Research discovery: Near-complete set of templates for protein complexes exists today
LAWRENCE — Visualize trying to finish a jigsaw puzzle where each individual piece keeps changing shape. If that sounds like an impossible task, imagine the vexing job scientists have faced in computer modeling of interactions between tens of thousands of proteins that are fundamental to biology.
"Proteins are not rigid bodies — they change shape, and they're flexible — so often you'd want to match two structures that do not match," said Ilya Vakser, professor of bioinformatics and molecular biosciences and director of the Center for Bioinformatics at the University of Kansas. "A reliable solution to this problem has been a holy grail of computational structural biology."

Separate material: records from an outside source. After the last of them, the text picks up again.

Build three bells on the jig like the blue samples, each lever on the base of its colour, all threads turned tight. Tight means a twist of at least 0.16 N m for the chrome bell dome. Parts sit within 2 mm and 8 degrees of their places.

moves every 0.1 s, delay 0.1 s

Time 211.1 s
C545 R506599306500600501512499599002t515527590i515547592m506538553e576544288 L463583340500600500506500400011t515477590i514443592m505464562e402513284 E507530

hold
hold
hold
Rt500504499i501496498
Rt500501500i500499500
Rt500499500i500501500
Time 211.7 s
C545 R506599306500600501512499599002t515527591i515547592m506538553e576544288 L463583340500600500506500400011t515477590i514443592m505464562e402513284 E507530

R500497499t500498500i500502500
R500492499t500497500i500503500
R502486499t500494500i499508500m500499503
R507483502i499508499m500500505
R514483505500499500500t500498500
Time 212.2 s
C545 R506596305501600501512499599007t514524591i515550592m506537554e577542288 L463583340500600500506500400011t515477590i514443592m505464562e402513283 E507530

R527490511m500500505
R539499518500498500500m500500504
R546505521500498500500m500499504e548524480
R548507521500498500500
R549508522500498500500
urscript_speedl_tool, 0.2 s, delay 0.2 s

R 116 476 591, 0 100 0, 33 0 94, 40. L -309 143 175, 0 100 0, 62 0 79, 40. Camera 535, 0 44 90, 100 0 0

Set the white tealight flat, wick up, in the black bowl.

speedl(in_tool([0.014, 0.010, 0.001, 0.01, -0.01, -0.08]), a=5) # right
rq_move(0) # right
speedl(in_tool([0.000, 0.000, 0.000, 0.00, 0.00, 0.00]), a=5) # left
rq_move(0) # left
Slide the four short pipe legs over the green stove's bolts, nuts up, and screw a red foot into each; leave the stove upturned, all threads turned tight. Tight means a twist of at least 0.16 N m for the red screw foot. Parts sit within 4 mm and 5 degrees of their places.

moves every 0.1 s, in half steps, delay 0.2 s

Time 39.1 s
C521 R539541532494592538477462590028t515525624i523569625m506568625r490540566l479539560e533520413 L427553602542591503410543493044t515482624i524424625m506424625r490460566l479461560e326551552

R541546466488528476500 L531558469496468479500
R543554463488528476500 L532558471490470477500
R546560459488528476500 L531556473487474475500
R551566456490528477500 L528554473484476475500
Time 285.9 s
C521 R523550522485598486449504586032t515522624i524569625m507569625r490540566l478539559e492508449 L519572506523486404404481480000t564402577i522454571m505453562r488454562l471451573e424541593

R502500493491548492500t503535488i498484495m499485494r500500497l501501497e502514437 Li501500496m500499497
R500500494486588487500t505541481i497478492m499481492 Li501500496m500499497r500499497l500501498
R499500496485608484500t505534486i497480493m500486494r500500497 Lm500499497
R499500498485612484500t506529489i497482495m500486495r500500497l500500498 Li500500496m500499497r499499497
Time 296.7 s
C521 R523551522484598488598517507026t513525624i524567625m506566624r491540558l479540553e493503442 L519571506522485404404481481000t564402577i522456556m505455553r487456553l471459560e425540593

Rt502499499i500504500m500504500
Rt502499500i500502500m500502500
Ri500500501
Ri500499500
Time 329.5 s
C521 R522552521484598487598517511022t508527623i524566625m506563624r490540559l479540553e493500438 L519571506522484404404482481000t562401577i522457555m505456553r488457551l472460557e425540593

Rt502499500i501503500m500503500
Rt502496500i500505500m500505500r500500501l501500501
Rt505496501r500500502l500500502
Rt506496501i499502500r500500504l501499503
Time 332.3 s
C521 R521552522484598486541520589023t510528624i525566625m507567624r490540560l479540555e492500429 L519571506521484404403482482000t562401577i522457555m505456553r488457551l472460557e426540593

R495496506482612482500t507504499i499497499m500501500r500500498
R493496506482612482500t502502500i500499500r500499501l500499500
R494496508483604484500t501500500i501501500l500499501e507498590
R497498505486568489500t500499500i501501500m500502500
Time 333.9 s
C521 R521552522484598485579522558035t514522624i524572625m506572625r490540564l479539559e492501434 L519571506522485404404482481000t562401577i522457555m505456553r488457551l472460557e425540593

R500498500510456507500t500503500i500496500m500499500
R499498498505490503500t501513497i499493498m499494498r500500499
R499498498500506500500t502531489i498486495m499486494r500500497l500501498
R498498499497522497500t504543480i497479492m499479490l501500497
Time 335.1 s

For years, scientists have depended on computer modeling to characterize proteins as physical objects. Such accurate computer modeling is based on "template" structures of proteins determined by X-ray crystallography and nuclear magnetic resonance.
Until now, it was believed that many years of work were required before a practically useful set of templates is available to model protein-protein complexes. But Vakser and his colleague Petras Kundrotas at KU, along with their collaborators at Université Paris-Sud, France, and University of California San Diego have discovered that an almost-whole set exists already, a breakthrough that has far-reaching implications for structural biology, and could pave the way for new drugs and therapies to treat a host of diseases.
Their paper, "Templates are available to model nearly all complexes of structurally characterized proteins," is published in the Early Edition issue of Proceedings of the National Academies of Sciences USA.
An improved grasp of protein interactions would be key to developing drugs and therapies that change protein behavior to benefit human health, according to Vakser.
"You can think of the world of proteins as a crowded environment where a lot of individual molecules float around and bump into each other," he said. "If it's a random interaction, nothing happens — they walk away. But if it has physiological importance, then they might stick to each other and change shape or transfer an electron."
The ability to influence these protein-protein interactions could mean new treatments for common killers like cancer and coronary heart disease, as well as a host of other ailments.
"This gives us a greater ability to model these interactions and to find ways to cure diseases," Vakser said. "Lots of diseases are caused by abnormalities of protein-protein interactions, or interactions that are undesirable. But to modulate them through drugs, we need to know how it all happens."
Best of all, the KU researcher said that new approaches to affect protein-protein interactions could be developed quickly.
"It wouldn't be decades," said Vakser. "As opposed to studies that would have importance many years from now, to drug design this has immediate application."
The National Institutes of Health supported Vakser's research.